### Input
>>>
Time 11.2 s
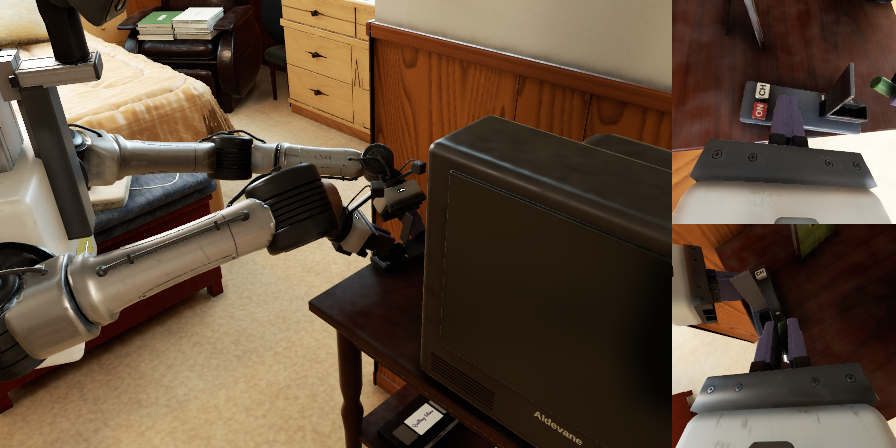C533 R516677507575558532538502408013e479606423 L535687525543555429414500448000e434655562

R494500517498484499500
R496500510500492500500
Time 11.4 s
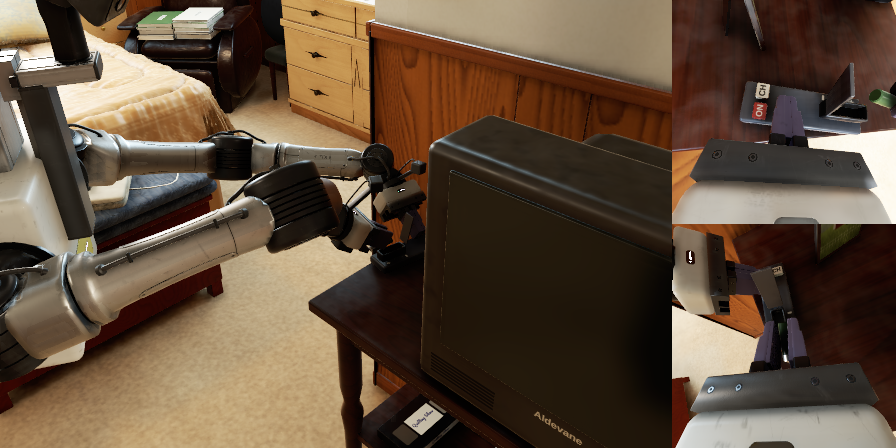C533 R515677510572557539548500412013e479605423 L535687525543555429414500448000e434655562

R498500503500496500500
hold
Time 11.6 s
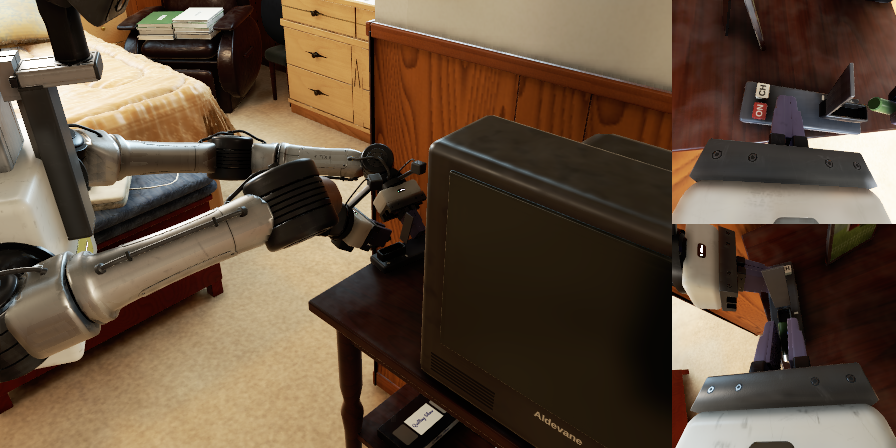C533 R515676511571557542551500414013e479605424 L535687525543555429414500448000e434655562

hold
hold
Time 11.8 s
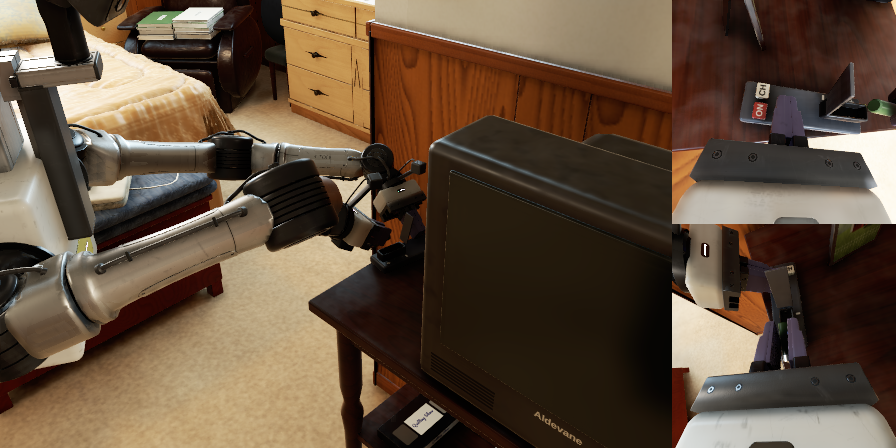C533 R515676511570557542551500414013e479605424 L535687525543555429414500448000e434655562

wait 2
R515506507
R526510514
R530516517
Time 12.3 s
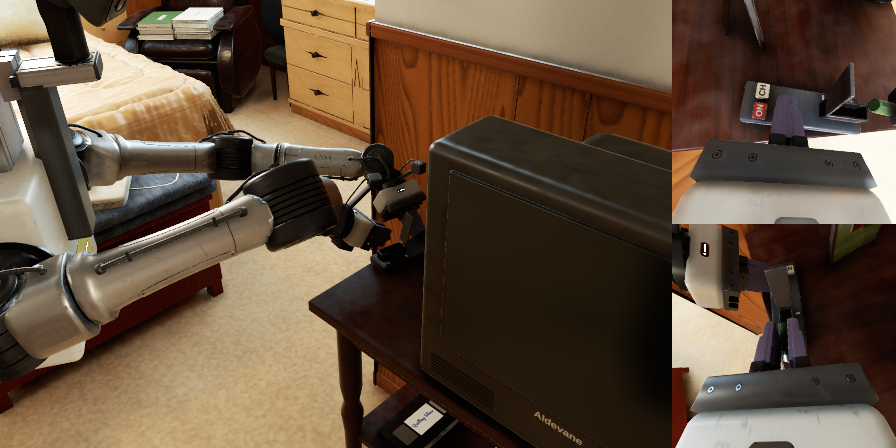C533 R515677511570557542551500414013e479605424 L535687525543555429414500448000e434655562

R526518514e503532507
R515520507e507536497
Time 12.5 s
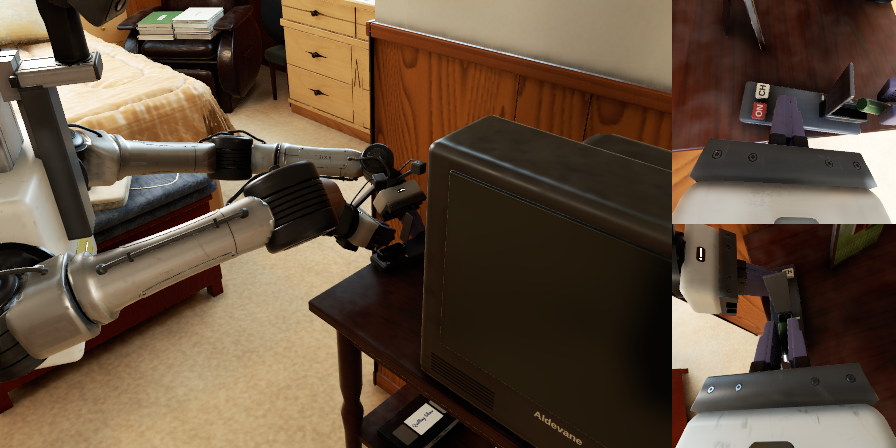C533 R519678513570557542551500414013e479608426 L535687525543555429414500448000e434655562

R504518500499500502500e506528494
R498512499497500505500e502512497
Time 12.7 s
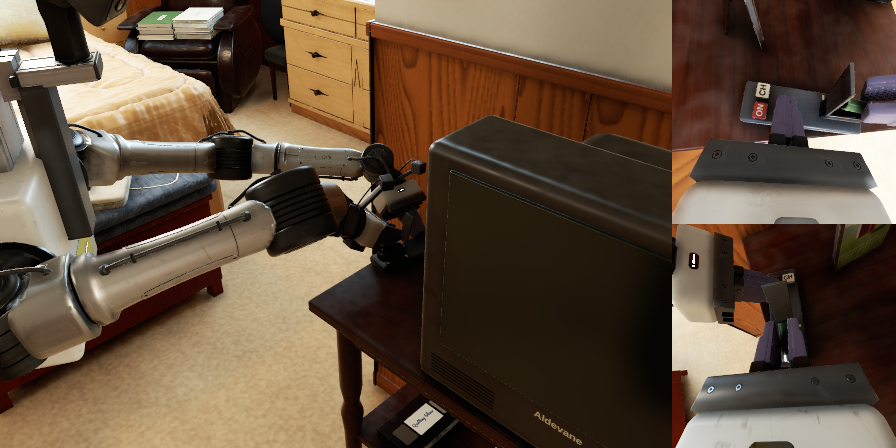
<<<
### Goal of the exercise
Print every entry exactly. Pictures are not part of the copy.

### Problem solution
Time 11.2 s
C533 R516677507575558532538502408013e479606423 L535687525543555429414500448000e434655562

R494500517498484499500
R496500510500492500500
Time 11.4 s
C533 R515677510572557539548500412013e479605423 L535687525543555429414500448000e434655562

R498500503500496500500
hold
Time 11.6 s
C533 R515676511571557542551500414013e479605424 L535687525543555429414500448000e434655562

hold
hold
Time 11.8 s
C533 R515676511570557542551500414013e479605424 L535687525543555429414500448000e434655562

wait 2
R515506507
R526510514
R530516517
Time 12.3 s
C533 R515677511570557542551500414013e479605424 L535687525543555429414500448000e434655562

R526518514e503532507
R515520507e507536497
Time 12.5 s
C533 R519678513570557542551500414013e479608426 L535687525543555429414500448000e434655562

R504518500499500502500e506528494
R498512499497500505500e502512497
Time 12.7 s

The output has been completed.